Is tum ok for me ? Or should I use teft, see later below.

>
> > Look here: Only 157 and 11 for spam and innocent corpus.
> >
> > This few in about 10 weeks:
> > Look, from when my db newinstall is:
> > root@titan[ttyp2]{221} /var/db/pkg/postgresql-server-8.0.3 ll
> > total 80
> > -rw-r--r-- 1 root wheel 58 May 21 19:07 +COMMENT
>
> I've blown my db some months ago and from what I remember it took about
> 2 or 3 weeks to get good filtering (but with teft). Same type of emails
> as you.

Should I use teft then ?

> > root@titan[ttyp2]{211} ~ dspam_stats andreas
> > andreas TS: 6204 TI: 23156 SM: 1045 IM: 77 SC: 157
> > IC: 11
> >
> > Part of my config.
> >
> > TrainingMode tum
> > #Feature sbph
> > Feature chained
> > Feature tb=4
>
> Try going with a smaller tb, eventually; it works for me, but I have
> 1/30 spam/ham ratio and yours is 1/4 so you might get some more FP.

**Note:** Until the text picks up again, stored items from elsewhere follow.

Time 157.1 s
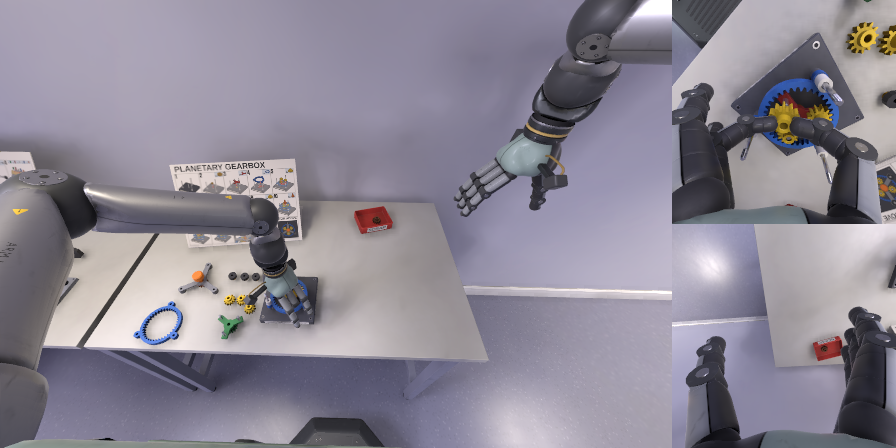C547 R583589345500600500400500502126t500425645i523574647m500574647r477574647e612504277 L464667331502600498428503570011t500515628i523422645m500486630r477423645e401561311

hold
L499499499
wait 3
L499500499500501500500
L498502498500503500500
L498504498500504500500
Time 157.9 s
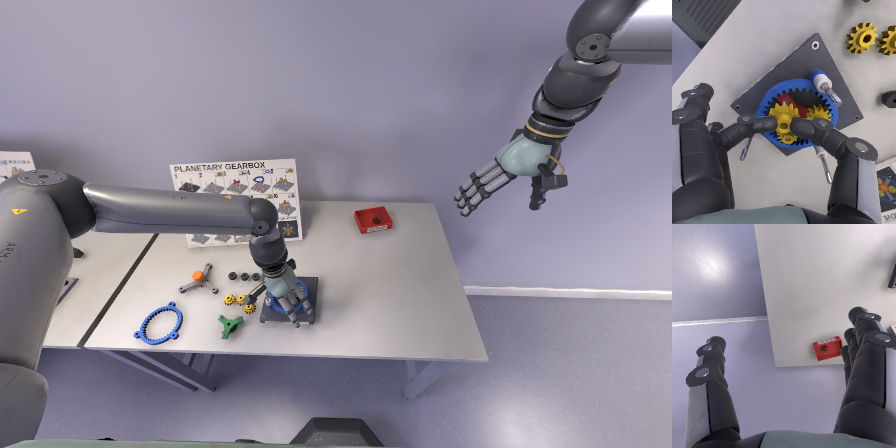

False positives would be bad for me.
I cannot review all of my spam daily.

> > #Feature whitelist
> > Feature noise
> > Algorithm graham burton
> > PValue graham
> > Preference "signatureLocation=headers" # 'message' or 'headers'
> > Preference "spamAction=tag"
> >
> > #Preference "spamSubject=SPAM"
> > btw, although I commented out the spamsubject I still get it
> > prepended to the subject as can be seen here.
> >
> > 1424 N Jan 30 ___ɯůS°Ï¡ãº^°®§ ( 49) [SPAM]
> > »__ÃP__£___ɧAªº¹q__£®Ä¯à¡A¥Î³Ì«K©yªº»ù 1425 N Feb 01 ~Áú­·ºô­¶___j®v~
> > ( 194) [SPAM] ³ÌHOTÁú¬yºô­¶§A___]¥i¥H__Ö__³¡F³Ì¶W­ÈÁ
>
> This works for me (no spam subj, and quarantine)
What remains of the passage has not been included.